Anyway, it turns out that it’s not just the family home that’s due to be demolished. The developers are also planning on tearing down the nearby chapel. While Jeanie’s busy having flashbacks to her teenage years, Sarah’s getting involved in trying to save both the chapel and the house! Helping out Sarah is a local politician and lawyer with the unfortunate name of Roger Waters (Mark Deklin). Not helping Sarah is the local sheriff, who keeps arresting Sarah, tossing her in jail, and forcing her to wear one of those really unflattering orange jumpsuits. Roger bails Sarah out so many times that he soon finds himself falling in love with her. Sarah, however, doesn’t want to get tied down in a small town. She has an artistic career to pursue, assuming that she can get in touch with her emotions.

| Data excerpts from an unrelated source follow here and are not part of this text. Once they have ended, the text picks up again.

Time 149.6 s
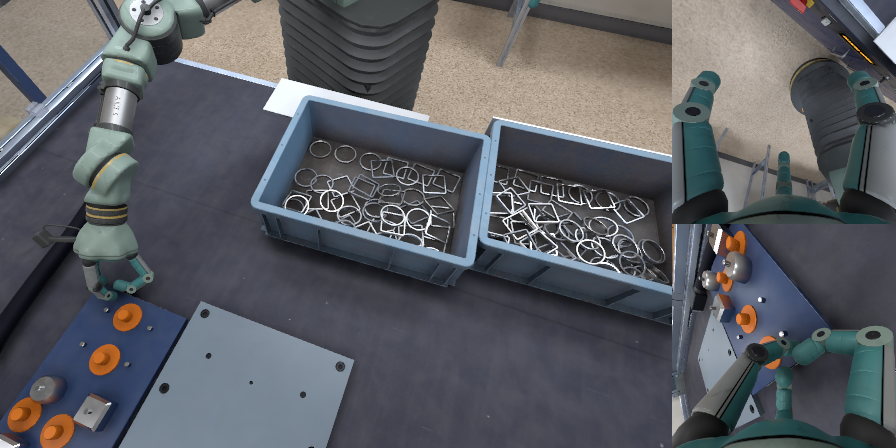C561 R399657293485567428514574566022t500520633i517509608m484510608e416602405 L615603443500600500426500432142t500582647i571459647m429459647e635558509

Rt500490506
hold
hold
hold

Speaking of love, Jeanie is haunted by memories of her ex-boyfriend, Larry. As far as Jeanie knows, Larry left for Vietnam and never returned. She’s always assumed that he must have died during the war but what if …. well, let’s say that he didn’t die in the war. And what if Larry (Barclay Hope) just happens to be living in that small town?
Oh my God, love’s all around!
First released in 2013, The Wedding Chapel is an exceedingly pleasant film. Seriously, almost everyone in the film is extremely considerate and nice. Even the oafish sheriff doesn’t mean to be a jerk. He’s just doing his job. Sarah attempts an act of civil disobedience but it’s literally the most mild protest that you could imagine. This is the type of movie where everyone lives in a nice house and every lawn is perfectly manicured. Even the abandoned buildings are surrounded by freshly cut grass. The chapel may be deserted but you’d never know it from looking at it.

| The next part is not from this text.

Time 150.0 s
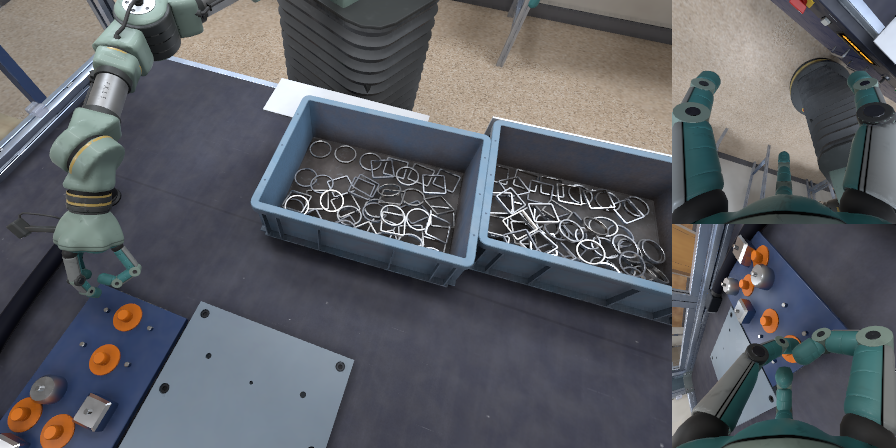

It’s a thoroughly predictable movie but, at the same time, it’s too good-natured to be disliked. No one curses. No one makes any racy jokes. This is the type of movie that you could safely recommend to your great-grandmother without having to worry about her getting mad at you afterwards. Emmanuelle Vaughier gives a pretty good performance as Sarah and director Vanessa Parise does what she can to keep the film from drowning in sentiment.
Since the Halloween season is upon us and this site is going to be 90% horror for the rest of October, I decided that the final movie I would watch in September would be the least terrifying film I could find. The Wedding Chapel filled that role well.